A highly accurate technique for the solution of the non-linear point kinetics equations

• The paper presents a novel semi-analytical technique to solve reactor kinetics equations.
• The solution of kinetics equations is sought starting from a piecewise constant approximation.
• The performance of the technique is improved via a corrective source term and iterative cycles.
• The high accuracy of the method is tested against literature for both linear and non-linear problems.

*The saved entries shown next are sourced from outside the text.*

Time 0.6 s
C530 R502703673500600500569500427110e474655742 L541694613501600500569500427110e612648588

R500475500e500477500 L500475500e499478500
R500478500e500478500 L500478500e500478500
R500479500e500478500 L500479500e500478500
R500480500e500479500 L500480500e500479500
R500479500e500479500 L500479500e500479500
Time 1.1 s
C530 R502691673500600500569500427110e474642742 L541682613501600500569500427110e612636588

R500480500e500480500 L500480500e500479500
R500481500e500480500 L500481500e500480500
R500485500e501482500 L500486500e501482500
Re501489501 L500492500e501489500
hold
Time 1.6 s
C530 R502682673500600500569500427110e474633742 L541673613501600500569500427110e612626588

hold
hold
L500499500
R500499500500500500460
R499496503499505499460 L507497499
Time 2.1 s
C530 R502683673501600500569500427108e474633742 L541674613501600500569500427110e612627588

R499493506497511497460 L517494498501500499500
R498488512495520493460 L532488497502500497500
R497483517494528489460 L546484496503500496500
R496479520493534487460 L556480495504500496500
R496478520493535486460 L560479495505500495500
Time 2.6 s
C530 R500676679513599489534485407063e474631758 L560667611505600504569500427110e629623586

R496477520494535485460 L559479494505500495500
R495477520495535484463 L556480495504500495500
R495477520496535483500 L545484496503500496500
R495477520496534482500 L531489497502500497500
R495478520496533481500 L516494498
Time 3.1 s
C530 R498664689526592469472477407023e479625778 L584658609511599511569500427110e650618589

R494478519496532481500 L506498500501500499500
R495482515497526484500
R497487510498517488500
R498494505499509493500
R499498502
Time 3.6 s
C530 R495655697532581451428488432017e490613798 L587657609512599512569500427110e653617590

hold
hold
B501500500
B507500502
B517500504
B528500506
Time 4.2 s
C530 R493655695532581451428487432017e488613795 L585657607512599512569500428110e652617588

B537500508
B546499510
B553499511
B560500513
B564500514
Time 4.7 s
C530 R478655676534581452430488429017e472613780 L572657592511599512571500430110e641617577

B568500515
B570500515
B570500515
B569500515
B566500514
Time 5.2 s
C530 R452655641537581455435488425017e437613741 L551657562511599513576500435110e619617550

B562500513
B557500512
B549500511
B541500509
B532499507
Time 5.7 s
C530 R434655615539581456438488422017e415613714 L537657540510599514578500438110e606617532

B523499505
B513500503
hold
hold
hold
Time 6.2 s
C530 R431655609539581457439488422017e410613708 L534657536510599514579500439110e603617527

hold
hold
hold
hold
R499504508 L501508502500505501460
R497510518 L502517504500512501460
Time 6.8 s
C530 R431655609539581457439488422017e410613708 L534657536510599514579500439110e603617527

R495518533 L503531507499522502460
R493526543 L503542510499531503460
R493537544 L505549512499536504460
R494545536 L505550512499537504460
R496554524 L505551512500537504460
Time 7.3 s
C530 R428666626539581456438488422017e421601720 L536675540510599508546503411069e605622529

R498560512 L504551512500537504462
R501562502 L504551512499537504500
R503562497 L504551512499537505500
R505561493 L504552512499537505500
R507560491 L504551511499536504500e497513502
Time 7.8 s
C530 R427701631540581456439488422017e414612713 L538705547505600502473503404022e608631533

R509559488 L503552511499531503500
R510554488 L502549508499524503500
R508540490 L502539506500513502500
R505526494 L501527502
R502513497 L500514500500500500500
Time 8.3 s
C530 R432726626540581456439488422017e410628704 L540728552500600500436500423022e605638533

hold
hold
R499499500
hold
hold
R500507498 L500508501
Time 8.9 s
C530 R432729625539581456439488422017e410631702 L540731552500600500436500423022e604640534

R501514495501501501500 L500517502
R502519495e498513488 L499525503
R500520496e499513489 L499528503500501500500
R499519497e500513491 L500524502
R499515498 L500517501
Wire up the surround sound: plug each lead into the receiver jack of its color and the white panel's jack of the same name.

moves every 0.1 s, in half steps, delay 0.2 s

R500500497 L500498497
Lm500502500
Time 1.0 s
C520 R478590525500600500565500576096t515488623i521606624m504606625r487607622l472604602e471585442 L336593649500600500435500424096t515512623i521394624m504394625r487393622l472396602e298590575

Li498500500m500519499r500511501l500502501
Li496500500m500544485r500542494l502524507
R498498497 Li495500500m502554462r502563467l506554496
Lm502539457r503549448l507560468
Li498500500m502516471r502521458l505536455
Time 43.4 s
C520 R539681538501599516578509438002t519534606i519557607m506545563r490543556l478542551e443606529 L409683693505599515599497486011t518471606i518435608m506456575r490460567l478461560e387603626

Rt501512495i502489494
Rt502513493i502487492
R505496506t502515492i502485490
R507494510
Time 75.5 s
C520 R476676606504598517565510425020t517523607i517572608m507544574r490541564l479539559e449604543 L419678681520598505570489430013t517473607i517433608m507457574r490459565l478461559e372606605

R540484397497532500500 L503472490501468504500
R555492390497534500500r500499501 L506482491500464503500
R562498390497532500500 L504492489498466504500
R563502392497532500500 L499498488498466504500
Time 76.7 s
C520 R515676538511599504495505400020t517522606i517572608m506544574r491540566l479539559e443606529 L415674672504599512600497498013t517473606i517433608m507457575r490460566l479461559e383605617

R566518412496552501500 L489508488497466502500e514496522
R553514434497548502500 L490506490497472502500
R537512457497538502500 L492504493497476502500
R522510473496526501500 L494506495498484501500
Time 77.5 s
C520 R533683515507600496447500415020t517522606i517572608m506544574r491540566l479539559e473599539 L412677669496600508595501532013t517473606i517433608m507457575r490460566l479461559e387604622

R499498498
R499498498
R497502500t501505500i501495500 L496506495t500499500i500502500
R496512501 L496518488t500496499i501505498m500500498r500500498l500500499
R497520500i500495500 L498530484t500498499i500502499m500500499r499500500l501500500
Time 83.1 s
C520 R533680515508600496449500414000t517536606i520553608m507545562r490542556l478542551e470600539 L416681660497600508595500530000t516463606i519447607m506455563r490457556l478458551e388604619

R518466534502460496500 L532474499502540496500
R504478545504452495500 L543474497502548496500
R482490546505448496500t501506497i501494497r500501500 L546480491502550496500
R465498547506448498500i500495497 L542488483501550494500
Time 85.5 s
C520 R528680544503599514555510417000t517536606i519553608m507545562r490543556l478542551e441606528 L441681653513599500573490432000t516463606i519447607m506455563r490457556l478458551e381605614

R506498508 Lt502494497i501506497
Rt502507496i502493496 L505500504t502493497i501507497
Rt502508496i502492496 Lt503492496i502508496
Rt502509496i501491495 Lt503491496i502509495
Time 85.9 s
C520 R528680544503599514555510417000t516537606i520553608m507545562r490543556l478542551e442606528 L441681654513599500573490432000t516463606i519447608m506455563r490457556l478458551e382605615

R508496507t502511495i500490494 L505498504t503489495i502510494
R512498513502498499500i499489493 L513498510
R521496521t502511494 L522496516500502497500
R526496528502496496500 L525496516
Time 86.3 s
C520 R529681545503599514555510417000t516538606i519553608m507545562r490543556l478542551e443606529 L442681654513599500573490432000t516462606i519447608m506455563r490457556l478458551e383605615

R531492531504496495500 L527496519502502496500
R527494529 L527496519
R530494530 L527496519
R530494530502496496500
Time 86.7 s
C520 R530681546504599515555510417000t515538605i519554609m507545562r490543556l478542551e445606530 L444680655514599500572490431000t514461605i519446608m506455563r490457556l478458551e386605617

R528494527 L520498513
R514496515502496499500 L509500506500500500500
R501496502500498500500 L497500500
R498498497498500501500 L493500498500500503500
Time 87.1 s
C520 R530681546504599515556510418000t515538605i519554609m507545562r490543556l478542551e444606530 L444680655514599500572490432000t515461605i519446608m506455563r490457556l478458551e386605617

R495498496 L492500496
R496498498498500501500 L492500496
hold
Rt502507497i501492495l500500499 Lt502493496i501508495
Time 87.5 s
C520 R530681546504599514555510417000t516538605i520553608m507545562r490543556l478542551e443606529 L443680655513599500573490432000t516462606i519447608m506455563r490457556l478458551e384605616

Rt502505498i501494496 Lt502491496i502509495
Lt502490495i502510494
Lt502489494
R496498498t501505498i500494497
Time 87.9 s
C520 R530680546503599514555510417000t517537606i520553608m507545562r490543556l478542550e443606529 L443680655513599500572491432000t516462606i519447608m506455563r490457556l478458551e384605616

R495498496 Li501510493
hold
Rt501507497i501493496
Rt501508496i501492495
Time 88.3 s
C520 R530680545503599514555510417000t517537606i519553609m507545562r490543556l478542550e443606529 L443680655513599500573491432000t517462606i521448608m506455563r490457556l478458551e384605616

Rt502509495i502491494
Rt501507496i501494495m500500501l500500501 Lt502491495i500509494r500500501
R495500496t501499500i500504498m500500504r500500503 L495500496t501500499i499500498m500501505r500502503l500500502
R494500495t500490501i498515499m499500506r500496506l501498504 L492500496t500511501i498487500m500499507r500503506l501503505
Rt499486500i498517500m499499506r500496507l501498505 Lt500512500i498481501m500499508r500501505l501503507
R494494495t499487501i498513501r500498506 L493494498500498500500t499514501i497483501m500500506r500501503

A novel methodology for the solution of non-linear point kinetic (PK) equations is proposed. The technique, based on a piecewise constant approximation (Kinard and Allen, 2004), is enhanced by explicitly accounting for the feedback and the reactivity variation within a time step through an iterative cycle. High accuracy is achieved by introducing a sub-mesh for the numerical evaluation of integrals involved and by correcting the source term to include the non-linear effect on a finer time scale. The resulting Enhanced Piecewise Constant Approximation (EPCA) is tested on a set of classical linear problems with several types of reactivity insertions (step, linear, sinusoidal, zig-zag) and shows extreme accuracy (to 9 digits) even when large time steps are considered (i.e., 100 times the neutron mean life). Non-linear reactor kinetics is then considered and compared to highly accurate results obtained via convergence acceleration. Its accuracy and the fast convergence make the EPCA algorithm particularly attractive for applications.